- Born: Charlotte Sue Brown October 20, 1943 (age 81) Cleveland, Ohio U.S.
- Occupation(s): Television producer, writer and director
- Years active: 1972–1998
- Known for: Rhoda

= Charlotte Brown (producer) =

American screenwriter and producer

Charlotte Sue Brown (born October 20, 1943) is an American television producer, writer, director, and showrunner who in 1977 was acclaimed to have become the first woman showrunner of a primetime network television series for her work on The Mary Tyler Moore Show spin-off Rhoda. However, Gertrude Berg, who created The Goldbergs, earned that title almost two decades earlier.

==Early life and education==
Brown was born in Cleveland, Ohio, to Jewish parents. Her family moved to Los Angeles when she was young. She grew up in the Fairfax and Pico-Robertson neighborhoods in Los Angeles, California, where her father was a musician and her mother worked in a clerical position at The May Company.

Brown graduated from UCLA with a B.A. in English.

==Career==
Brown's early career began first as a high school teacher,. and then as a junior copywriter at an advertising agency. She wanted to get into the TV industry and managed to meet James L. Brooks via her dentist, eventually visiting the set of early episode tapings of The Mary Tyler Moore Show. She gave Brooks a spec script, and was mentored by Brooks, who hired her as a freelance writer.

Brown worked on many of Grant Tinker['s MTM Enterprises shows run by writers James L. Brooks and Allan Burns during the early 1970s – shows like The Mary Tyler Moore Show, The Partridge Family, Love, American Style and The Bob Newhart Show She was part of a universe of women writers that included Pat Nardo, Gail Parent, Susan Silver, and Treva Silverman.

In the late 1960s and early 1970s, it was unusual to find a woman inside the writers' room of a primetime network television show other than secretaries and personal assistants. A notable exception was Madelyn Pugh, who wrote for the I Love Lucy series. After the success of Treva Silverman, some showrunners began to actively recruit women writers. One of them was James L. Brooks who hired Brown to write an episode of The Mary Tyler Moore Show. Assignments soon followed on The Sandy Duncan Show, The Partridge Family, and The Bob Newhart Show. For many of the series in which she worked, Brown was often the first woman writer that had ever been hired by that particular producer.
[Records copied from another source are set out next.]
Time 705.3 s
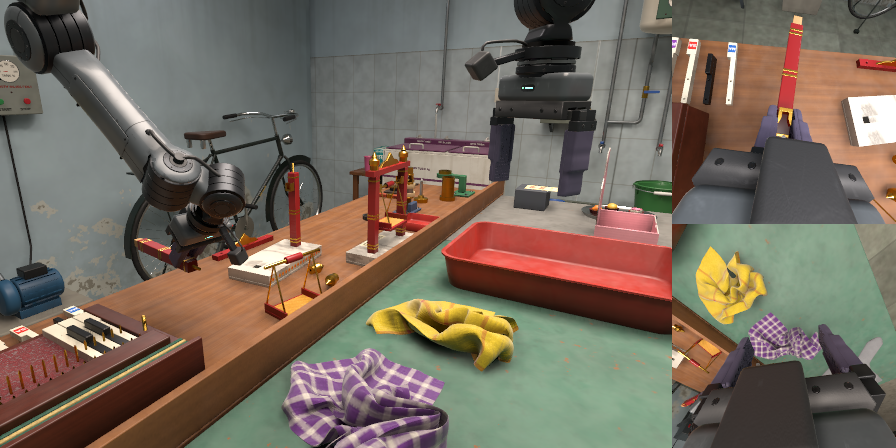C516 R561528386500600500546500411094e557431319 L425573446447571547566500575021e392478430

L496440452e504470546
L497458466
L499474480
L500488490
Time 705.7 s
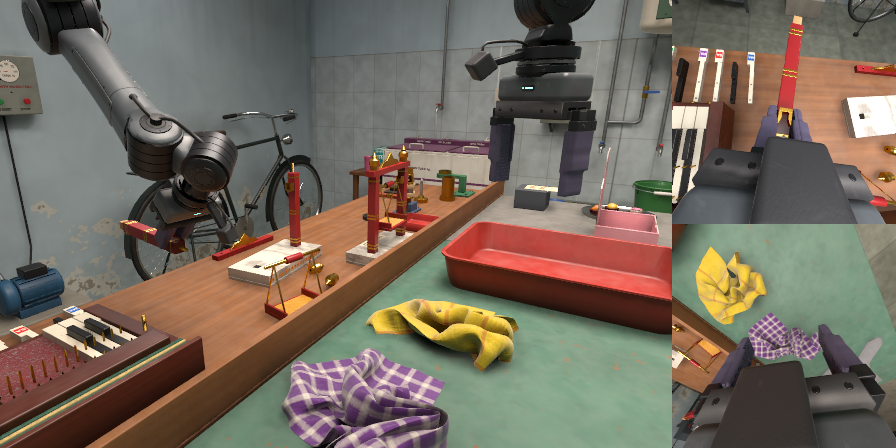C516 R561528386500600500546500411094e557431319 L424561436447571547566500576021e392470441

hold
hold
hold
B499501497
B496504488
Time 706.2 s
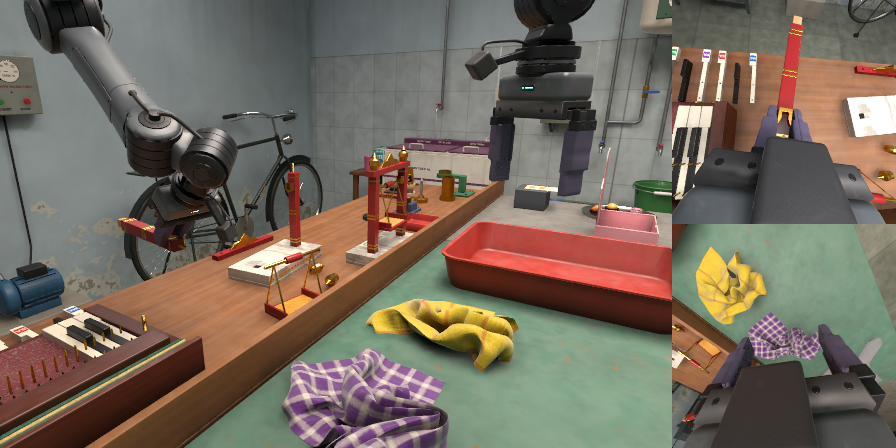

When Brooks created Rhoda, a spin-off of The Mary Tyler Moore Show, Brown was hired as a staff writer. She quickly rose up the ranks, becoming the program's executive producer in 1977. As a result, Brown became one of the first female showrunners in primetime television history.

Brown said that she based the character of Ida Morgenstern, Rhoda's mother, portrayed by actor Nancy Walker, on her own mother. Rhoda ran for 5 seasons before it was canceled.

Brown went on to direct and write. She created the 1992 tv series, The Powers That Be with Marta Kauffman and David Crane.

==Personal life==
In the early 1980s, Brown adopted a daughter.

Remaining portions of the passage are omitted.